According to the SEC’s order, from September 2018 through July 2019, Wahed Invest advertised the existence of its own proprietary funds when no such funds existed, and also promised investors that it would periodically rebalance their advisory accounts, but did not do so.

The SEC’s order further finds that when Wahed Invest ultimately launched a proprietary ETF in July 2019, it used its clients’ advisory assets to seed the ETF without prior disclosure to clients of any conflicts of interest.

The order also finds that Wahed Invest marketed itself as providing advisory services compliant with Islamic, or Shari’ah law, including marketing the importance of its income purification process on its website.

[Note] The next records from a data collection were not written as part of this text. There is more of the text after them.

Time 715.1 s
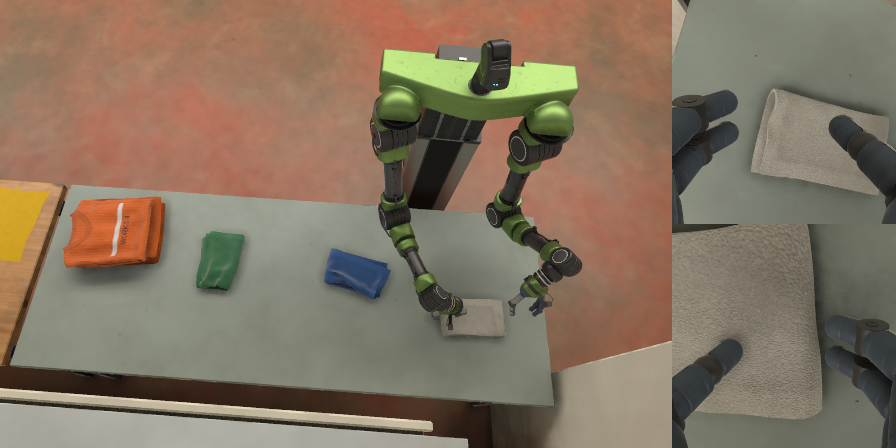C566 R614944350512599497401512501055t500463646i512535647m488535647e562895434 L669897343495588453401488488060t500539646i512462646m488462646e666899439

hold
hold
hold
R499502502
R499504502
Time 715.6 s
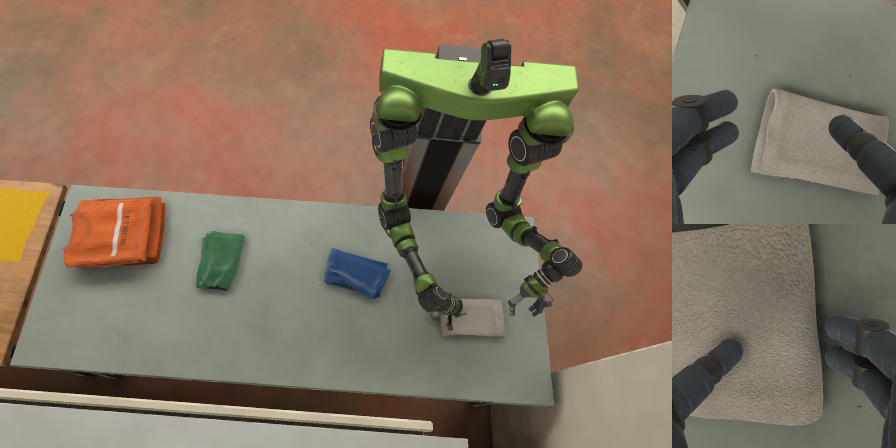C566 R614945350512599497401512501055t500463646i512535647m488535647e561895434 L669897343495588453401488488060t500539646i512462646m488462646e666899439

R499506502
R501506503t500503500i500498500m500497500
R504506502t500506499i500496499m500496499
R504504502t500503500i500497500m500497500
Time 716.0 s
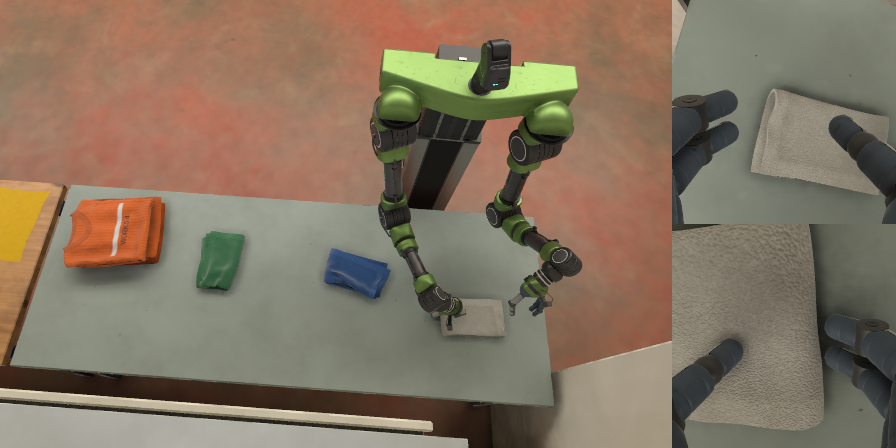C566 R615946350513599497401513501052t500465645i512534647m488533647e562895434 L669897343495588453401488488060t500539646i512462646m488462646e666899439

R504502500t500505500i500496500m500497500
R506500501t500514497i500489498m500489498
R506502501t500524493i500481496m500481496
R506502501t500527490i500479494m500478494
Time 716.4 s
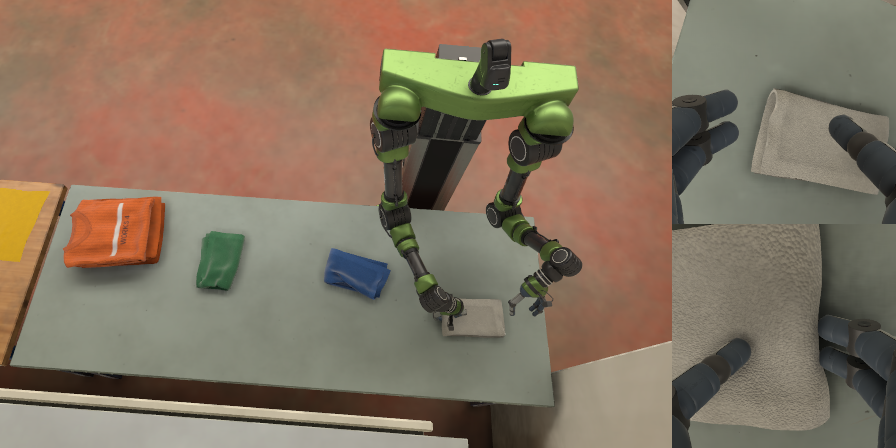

Despite these representations, the order finds that Wahed Invest did not adopt and implement written policies and procedures addressing how it would assure Shari’ah compliance on an ongoing basis.

Robo-advisers, like other advisers, must ensure that their marketing materials are not misleading and that conflicts are disclosed to investors,” said Adam S. Aderton, Co-Chief of the SEC Enforcement Division’s Asset Management Unit. “Registered investment advisers like Wahed Invest must also adopt and implement written policies and procedures reasonably designed to prevent the adviser from deviating from its claimed investment process.”

Wahed Invest consented to the entry of the SEC’s order finding that the firm violated Sections 206(2) and 206(4) of the Investment Advisers Act of 1940 and Rules 206(4)-1(a) and 206(4)-7. Without admitting or denying the SEC’s findings, Wahed Invest agreed to a cease-and-desist order, to pay a $300,000 penalty, and to retain an independent compliance consultant among other undertakings.

The SEC’s investigation was conducted by David H. Tutor, with assistance from industry expert Dan Pines, and was supervised by Andrew Dean, all of the Enforcement Division’s Asset Management Unit. The examination that led to the investigation was conducted by Alessandra Hagemann, Michael Artus, Joy Best, Rachel Lavery, and Jennifer Klein of the SEC’s New York Regional Office.